ライバルと初めて言葉をかわした。

日本文理・田中晴也投手(3年)はあいさつを終えると、帝京長岡の茨木秀俊投手(3年)に歩み寄った。「ありがとう」。田中が言うと、茨木は「頑張れよ」。田中が最速150キロ、茨木は147キロ。プロ注目の剛腕対決は延長11回の投手戦。151球、3安打1失点の田中が、142球、6安打2失点の茨木に投げ勝った。

「茨木君には負けたくない」。闘争心が原動力だった。準決勝(26日)で右手人さし指のまめがつぶれ、この日も出血。この試合の最速は145キロも、要所で力を振り絞った。7回に同点とされるも、8回以降は走者を出さず、11回裏のサヨナラを呼び込んだ。

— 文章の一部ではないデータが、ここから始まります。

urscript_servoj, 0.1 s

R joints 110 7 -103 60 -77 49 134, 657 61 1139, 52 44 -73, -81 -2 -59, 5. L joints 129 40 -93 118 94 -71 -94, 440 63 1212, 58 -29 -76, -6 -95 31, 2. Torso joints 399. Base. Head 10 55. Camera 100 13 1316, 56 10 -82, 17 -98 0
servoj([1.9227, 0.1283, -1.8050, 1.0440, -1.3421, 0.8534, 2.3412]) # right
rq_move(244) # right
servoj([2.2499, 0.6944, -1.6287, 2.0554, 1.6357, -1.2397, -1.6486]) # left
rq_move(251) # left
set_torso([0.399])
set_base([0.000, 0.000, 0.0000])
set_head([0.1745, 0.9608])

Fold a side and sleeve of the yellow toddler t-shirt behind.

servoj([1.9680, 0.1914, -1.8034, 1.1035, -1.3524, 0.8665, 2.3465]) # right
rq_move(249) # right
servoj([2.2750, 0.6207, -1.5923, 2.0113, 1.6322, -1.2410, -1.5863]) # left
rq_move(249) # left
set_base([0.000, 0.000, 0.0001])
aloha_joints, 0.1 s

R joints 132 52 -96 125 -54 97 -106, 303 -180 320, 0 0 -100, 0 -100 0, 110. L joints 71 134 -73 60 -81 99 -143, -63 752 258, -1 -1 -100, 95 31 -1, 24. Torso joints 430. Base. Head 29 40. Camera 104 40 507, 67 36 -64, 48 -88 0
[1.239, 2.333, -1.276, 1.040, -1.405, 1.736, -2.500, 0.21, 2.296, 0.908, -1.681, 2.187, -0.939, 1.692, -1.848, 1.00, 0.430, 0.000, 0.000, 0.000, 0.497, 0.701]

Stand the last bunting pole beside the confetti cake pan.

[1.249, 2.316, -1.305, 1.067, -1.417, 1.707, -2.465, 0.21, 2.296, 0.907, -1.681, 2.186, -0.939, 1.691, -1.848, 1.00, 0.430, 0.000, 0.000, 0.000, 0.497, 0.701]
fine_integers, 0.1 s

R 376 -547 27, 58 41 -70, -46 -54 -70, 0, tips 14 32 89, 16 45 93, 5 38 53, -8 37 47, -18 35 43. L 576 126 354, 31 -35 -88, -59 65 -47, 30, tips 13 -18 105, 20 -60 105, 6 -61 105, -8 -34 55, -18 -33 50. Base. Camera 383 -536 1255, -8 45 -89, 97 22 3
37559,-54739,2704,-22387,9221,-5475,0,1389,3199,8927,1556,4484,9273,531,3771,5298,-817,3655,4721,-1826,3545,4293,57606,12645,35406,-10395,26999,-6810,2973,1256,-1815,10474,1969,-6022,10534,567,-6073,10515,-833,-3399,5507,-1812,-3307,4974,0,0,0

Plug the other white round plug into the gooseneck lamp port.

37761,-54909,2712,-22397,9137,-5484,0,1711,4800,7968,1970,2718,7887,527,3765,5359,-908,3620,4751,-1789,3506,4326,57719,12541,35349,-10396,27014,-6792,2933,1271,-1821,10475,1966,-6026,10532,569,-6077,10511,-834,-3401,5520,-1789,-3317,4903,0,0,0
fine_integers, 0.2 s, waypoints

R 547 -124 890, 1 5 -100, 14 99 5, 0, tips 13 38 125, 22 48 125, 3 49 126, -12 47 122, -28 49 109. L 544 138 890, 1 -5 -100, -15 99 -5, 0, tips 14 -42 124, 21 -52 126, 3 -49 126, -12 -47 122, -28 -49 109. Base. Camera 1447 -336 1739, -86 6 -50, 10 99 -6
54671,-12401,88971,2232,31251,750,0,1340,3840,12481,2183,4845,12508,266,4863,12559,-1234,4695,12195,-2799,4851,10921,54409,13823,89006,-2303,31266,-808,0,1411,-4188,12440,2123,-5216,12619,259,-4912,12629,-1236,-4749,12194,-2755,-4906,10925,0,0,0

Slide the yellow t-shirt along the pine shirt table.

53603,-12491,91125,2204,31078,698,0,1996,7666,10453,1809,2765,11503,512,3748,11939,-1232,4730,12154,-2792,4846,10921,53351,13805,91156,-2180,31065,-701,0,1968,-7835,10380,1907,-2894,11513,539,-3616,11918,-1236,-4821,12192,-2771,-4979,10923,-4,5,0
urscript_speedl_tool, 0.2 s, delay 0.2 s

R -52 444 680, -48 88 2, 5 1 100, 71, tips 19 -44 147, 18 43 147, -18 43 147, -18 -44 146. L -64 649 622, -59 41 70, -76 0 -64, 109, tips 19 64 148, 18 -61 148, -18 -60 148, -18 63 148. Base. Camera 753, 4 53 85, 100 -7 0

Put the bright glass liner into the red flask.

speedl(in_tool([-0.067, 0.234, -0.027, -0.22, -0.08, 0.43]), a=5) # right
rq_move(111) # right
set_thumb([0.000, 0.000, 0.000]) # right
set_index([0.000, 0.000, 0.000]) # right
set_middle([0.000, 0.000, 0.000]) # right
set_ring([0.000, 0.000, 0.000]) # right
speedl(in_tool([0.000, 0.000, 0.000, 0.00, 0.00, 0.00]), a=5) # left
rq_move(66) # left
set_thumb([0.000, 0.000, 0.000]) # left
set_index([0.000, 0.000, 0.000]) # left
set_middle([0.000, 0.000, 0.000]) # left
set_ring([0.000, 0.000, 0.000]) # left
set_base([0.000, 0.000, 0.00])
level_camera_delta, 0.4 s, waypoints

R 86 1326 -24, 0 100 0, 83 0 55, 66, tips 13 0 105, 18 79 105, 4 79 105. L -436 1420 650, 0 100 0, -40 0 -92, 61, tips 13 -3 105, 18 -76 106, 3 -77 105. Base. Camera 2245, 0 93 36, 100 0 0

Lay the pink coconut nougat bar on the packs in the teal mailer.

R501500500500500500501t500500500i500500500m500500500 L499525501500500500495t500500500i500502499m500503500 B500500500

昨夏4回戦。田中は茨木と初めて投げ合い、日本文理が8-3で勝った、「チームメート以外で初めてライバルだと思った」。1年後、最高の舞台でけりをつけた。甲子園には「やはりいい投手」と実感した好敵手の思いも持って行く。【斎藤慎一郎】

◆日本文理 1984年(昭59)創立の私立校。普通科。生徒数は838人(女子288人)。野球部も同年に創部。部員115人(マネジャー5人)。甲子園出場は春5度、夏は12度目。09年夏に準優勝、14年夏はベスト4。主な野球部OBはヤクルト鈴木裕太ら。所在地は新潟市西区新通1072。田中利夫校長。